GFP; VPH E6 + siRNA TBLR1, clulas que recibi 0.45 Ag del vector de la
expresin de E6 HPV16 y 0.45 Ag de siRNA a TBLR1. las clulas c, E7 de HPV,
que recibieron 0.45 Ag de vector y 0.45 Ag de la expresin del vector para
HPV16 E7; E7 HPV + siRNA GFP, las clulas que recibieron 0.45 vector de
expresin Ag de E7 de HPV16 y 0.45 Ag de siRNA a GFP; E7 HPV + siRNA
TBLR1, las clulas que recibieron 0.45 vector de expresin Ag de E7 de HPV16
y 0.45 Ag de siRNA a TBLR1. b y c, todas las clulas recibieron 0.2 Ag
ofpSVbgal. Actividades de reportero se midieron en extracto celular 24 h
despus de transfeccin. Actividad de luciferasa representa los datos que han
sido normalizados para actividad h-galactosidasa. Columnas, es decir (n = 6);
bares, SD. D, Se realizaron ensayos de chIP. Se realiz una comparacin entre
las clulas C33A que sobreexpresa vector HPV16 E6 y E7 de HPV16.
Adicionalmente, se realizaron comparaciones entre C33A, SiHa y CaSki lneas
celulares de cncer.
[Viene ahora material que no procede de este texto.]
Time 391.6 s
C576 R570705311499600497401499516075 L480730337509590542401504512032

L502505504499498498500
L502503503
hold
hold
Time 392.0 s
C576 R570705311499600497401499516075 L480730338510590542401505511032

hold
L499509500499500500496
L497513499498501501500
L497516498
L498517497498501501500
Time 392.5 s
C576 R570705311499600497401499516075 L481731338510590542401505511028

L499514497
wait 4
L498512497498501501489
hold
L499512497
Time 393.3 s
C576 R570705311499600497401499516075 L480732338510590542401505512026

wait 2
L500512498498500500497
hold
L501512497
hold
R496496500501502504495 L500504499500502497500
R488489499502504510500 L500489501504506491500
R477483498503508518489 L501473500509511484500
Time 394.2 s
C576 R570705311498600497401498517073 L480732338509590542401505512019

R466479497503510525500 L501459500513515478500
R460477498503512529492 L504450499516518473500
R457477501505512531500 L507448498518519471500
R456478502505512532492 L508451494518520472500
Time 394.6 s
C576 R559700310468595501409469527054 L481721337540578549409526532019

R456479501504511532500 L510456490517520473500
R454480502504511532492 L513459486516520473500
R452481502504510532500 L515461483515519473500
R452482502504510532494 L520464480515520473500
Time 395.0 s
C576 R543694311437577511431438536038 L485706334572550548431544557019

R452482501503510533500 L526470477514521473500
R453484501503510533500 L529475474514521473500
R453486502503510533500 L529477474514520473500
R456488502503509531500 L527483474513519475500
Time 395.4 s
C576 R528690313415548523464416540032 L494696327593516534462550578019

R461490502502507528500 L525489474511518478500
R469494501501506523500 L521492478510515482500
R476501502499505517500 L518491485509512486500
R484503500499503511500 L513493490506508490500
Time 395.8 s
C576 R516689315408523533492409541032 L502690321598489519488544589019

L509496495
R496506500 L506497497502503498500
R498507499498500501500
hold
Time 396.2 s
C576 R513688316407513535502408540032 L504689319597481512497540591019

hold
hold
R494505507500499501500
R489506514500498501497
Fragmentos de cromatina eran immunoprecipitated con los
anticuerpos indicados, y en la regin promotora de COX-2 fue amplificada por
PCR. Secuenciacin de ADN se llev a cabo, y el producto PCR fue confirmado
para ser el promotor de la COX-2. Hemos podido detectar el promotor de la
COX-2 (7 a 621) cuando se utiliz IgG normal o anticuerpo fue omitido en el
paso de inmunoprecipitacin.
Figura 6. Esquema de va por la cual HPV16 oncoprotenas regulan la
expresin de COX-2. Oncoprotenas HPV16 E6 y E7 estimulan la produccin de
amphiregulin y as activan EGFR.Ras!Sealizacin MAPK. El resultado, a su vez,
la fosforilacin de c-Jun, conduciendo a la degradacin de TBLR1-dependiente
del NCoR/HDAC3 correpresor complejo y reclutamiento del coactivador
CBP/p300 y fosforilada heterodmero de c-Jun/c-Fos al promotor de COX-2. Este
correpresor / intercambio coactivator accionado por HPV oncoprotenas
conduce a mayor transcripcin de COX-2.